De celebração pagã a festa religiosa e caipira no Brasil

Gênero musical “forró eletrônico” conquista plateias fora do eixo Norte-Nordeste
sábado, 26 de junho de 2021
por Ana Borges (ana.borges@avozdaserra.com.br)
Barões da Pisadinha
Barões da Pisadinha

Com a pandemia de covid-19 ainda fora de controle, seria uma péssima ideia realizar qualquer tipo de festa neste período — a não ser em casa com seu núcleo familiar. Portanto, 2021 será o segundo ano consecutivo em que o Brasil não terá, ao menos de modo ostensivo, a tradição das festividades com as famosas bandeirinhas coloridas.

Até a primeira metade do século 20, as comemorações juninas eram simples, restritas a familiares e grupos comunitários. Juntos, promoviam pequenas festas de arraial, realizadas em quintais, com quermesses organizadas por parentes e vizinhos, à qual se juntavam os amigos. Se eram moradores da zona rural, aí virava festança em torno da indispensável fogueira, que, além de aquecer propiciava diversas brincadeiras à sua volta, ou mesmo sobre ela.

Eram festas bem distintas do que temos hoje em dia, com apresentação de artistas famosos, shows musicais, quadrilhas, brincadeiras e pirotecnia, além de uma infinidade de barraquinhas oferecendo doces, salgados e bebidas típicas. 

O São João de Campina Grande (PB) e o de Caruaru (PE) são os eventos que mais atraem turistas de todo o país, e competem entre si. Essa “indústria” transformou as festas juninas em grandes espetáculos a partir da segunda metade do século passado, na esteira da espetacularização do Carnaval.

A folclorista Laura Della Mônica escreveu em seu livro 'Os Três Santos do Mês de Junho' que, "respeitar as festas e orações dedicadas a cada um dos três santos do mês de junho, segundo a tradição, é obrigação e dever de todos nós, pelo menos culturalmente". Entenda-se por "todos nós", o brasileiro. Porque mesmo nascida no Velho Mundo, as festas juninas assumiram uma identidade própria em território nacional.

Forró cresce com produções eletrônicas vibrantes

A ausência inédita de sertanejos no top 3 da parada semanal do YouTube começou no início de maio. E piorou: na semana seguinte, eles saíram do top 5. No ranking atual, a melhor posição sertaneja é de Marília Mendonça, em 7º. Ela liderava até os Barões da Pisadinha tomarem o topo no fim de 2020.

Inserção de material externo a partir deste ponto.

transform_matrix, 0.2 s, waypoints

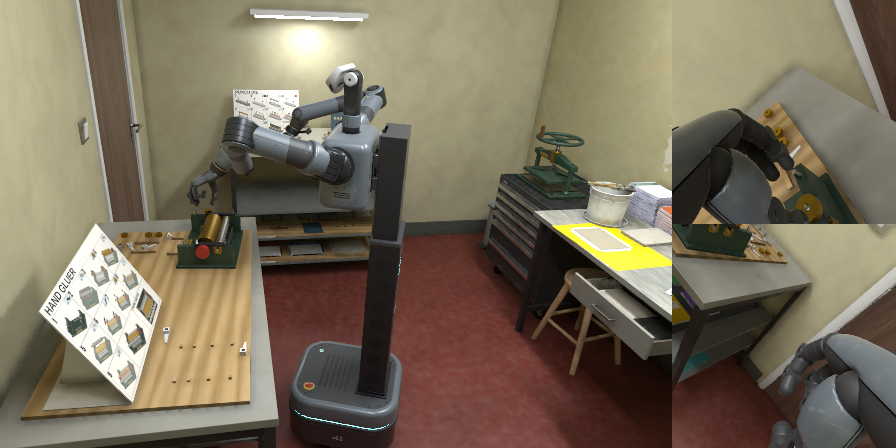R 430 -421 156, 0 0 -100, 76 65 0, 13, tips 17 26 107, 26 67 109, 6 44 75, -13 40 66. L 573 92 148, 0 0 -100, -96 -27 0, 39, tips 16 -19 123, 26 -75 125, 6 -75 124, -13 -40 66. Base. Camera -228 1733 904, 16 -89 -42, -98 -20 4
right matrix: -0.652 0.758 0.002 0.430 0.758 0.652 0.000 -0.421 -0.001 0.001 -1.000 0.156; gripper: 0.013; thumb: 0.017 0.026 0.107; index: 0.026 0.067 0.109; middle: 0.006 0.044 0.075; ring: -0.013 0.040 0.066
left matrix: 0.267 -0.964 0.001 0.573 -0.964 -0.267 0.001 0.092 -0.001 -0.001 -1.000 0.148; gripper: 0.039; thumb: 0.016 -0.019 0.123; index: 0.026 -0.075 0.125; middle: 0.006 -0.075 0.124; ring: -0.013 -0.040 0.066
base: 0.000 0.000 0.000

O funk e o forró crescem com produções eletrônicas vibrantes de Barões da Pisadinha, DJ Ivis, Zé Vaqueiro, MC Don Juan e outros que hoje ocupam o topo. E o sertanejo? Será uma crise no setor mais produtivo da indústria musical brasileira ou só uma pausa antes de voltar a colher os frutos preferidos do mercado? Empresários, artistas e críticos analisam o cenário, e entre consensos e divergências, há cinco pontos principais:

  1. Grandes shows são uma peça crucial na engrenagem sertaneja. Sem eventos na pandemia, cai a divulgação das músicas e a renda potencial. As lives aliviaram, mas não substituíram.

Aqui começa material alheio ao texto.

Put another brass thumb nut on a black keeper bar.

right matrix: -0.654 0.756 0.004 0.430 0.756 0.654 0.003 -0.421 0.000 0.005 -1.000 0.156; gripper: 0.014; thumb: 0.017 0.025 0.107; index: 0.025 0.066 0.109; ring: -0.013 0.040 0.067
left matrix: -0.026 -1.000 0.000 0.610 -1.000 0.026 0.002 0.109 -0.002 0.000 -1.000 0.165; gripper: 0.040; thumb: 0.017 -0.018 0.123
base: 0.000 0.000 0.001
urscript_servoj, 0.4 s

  2. Mas funk e pisadinha também não dependem de shows? Sim, mas em menor escala, e mais adaptados ao digital - seja na produção eletrônica de músicas ou no seu consumo na internet.

  3. Cifras à parte, no campo artístico esses estilos eletrônicos ousam, misturam e criam sons que caem na boca do povo. E há quem veja o sertanejo acomodado, com pouca renovação criativa.

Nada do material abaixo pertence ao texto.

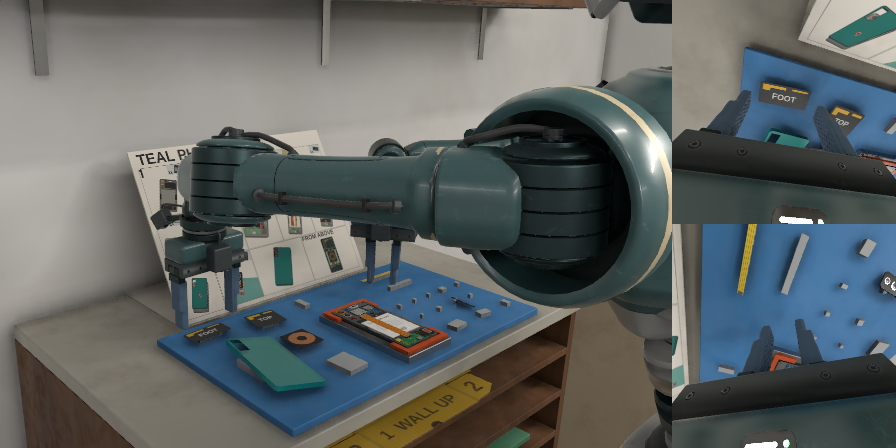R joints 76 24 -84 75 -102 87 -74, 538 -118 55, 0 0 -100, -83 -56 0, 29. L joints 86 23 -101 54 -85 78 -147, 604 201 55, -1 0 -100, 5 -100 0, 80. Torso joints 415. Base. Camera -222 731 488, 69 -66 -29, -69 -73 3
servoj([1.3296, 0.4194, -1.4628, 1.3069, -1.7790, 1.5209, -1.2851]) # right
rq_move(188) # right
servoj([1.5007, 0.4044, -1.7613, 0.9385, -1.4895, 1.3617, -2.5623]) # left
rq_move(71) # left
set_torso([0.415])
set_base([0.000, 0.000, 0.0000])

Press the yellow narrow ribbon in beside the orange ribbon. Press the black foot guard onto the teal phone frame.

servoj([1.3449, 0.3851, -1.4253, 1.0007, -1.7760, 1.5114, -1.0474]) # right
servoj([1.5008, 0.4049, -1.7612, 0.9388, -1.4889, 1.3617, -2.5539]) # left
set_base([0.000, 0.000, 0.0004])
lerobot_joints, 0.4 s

  4. Há quem não veja falhas criativas, mas só o mercado sertanejo segurando lançamentos e investimentos em divulgação (inclusive o velho "jabá" para rádios) até os shows voltarem.

  5. Enquanto alguns projetam que a volta dos shows vai retomar a velha ordem, e que a pisadinha é passageira, para outros o futuro é imprevisível e as inovações eletrônicas, poderosas.

No YouTube, o fenômeno das lives ajudou a manter os sertanejos topo no início da pandemia, até os brasileiros se cansarem das transmissões. No final de 2020, o reinado de Marília Mendonça e Gusttavo Lima foi derrubado pelo duo baiano Barões da Pisadinha.

Além dos Barões, cresce o cantor pernambucano de pisadinha Zé Vaqueiro, com músicas produzidas pelo paraibano DJ Ivis. O líder atual é o próprio Ivis, também cantor. Ele explica que o estilo domina melhor o universo digital não só na divulgação das músicas, mas na própria produção.”

"Com a chegada da pandemia, girou a catraca, rodou a roda gigante e ficou mais fácil produzir o forró eletrônico. Pela 'falta de música', falta de conteúdo mais ágil, o forró eletrônico tomou espaço que estava aberto e entrou nessa brecha", comentou o DJ Ivis.